I checked the logs of etcd container and get following: 2020-06-20 07:43:36.830391 I | etcdmain: etcd Version: 3.2.17 2020-06-20 07:43:36.830465 I | etcdmain: Git SHA: 28c47bb2f 2020-06-20 07:43:36.830488 I | etcdmain: Go Version: go1.8.7 2020-06-20 07:43:36.830495 I | etcdmain: Go OS/Arch: linux/amd64 2020-06-20 07:43:36.830502 I | etcdmain: setting maximum number of CPUs to 12, total number of available CPUs is 12 2020-06-20 07:43:36.830562 N | etcdmain: the server is already initialized as member before, starting as etcd member... 2020-06-20 07:43:36.830637 I | embed: listening for peers on http://0.0.0.0:2380 2020-06-20 07:43:36.830683 I | embed: listening for client requests on 0.0.0.0:4001 2020-06-20 07:43:36.833184 I | etcdserver: recovered store from snapshot at index 9100091 2020-06-20 07:43:36.837011 I | mvcc: restore compact to 8869249 panic: runtime error: index out of range

goroutine 1 [running]:
github.com/coreos/etcd/cmd/vendor/github.com/coreos/bbolt.(*Bucket).pageNode(0xc420053f40, 0x613123d463333321, 0x7f78d93d7000, 0x0)

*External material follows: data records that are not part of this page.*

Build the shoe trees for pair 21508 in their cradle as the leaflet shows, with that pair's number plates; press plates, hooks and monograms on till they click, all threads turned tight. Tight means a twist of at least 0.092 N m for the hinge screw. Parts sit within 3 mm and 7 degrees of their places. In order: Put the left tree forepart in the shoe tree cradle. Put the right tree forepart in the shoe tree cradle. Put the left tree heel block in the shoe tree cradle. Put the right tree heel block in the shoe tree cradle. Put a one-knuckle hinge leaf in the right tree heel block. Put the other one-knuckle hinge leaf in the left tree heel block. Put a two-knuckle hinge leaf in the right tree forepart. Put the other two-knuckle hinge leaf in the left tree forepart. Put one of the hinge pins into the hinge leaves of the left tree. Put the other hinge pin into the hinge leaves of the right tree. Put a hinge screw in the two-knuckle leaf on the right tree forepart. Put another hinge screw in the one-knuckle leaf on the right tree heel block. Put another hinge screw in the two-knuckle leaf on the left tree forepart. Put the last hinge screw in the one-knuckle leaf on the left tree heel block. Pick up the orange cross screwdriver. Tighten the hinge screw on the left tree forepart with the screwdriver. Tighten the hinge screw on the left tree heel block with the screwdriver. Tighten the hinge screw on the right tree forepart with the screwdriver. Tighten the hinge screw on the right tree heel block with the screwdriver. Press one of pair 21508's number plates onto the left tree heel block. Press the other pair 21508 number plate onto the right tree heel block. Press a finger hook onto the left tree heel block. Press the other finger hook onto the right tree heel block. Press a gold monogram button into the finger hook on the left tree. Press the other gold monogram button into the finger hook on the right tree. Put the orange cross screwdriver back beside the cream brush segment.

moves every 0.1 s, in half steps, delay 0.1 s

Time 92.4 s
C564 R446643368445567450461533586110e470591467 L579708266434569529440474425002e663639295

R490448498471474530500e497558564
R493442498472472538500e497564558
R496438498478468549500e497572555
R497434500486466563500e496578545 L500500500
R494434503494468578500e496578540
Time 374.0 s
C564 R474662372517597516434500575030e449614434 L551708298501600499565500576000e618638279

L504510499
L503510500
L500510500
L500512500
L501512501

/usr/local/google/home/jpbetz/Projects/etcd/src/github.com/coreos/etcd/release/etcd/gopath/src/github.com/coreos/etcd/cmd/etcd/main.go:28 +0x20

victorming commented 4 years ago

I got the root cause: it's the etcd container failure and I remove the directory '/var/etcd/data' and k8s-bootup again. It's ok. I think maybe you forget to cleanup the etcd data in your k8s-clean scripts.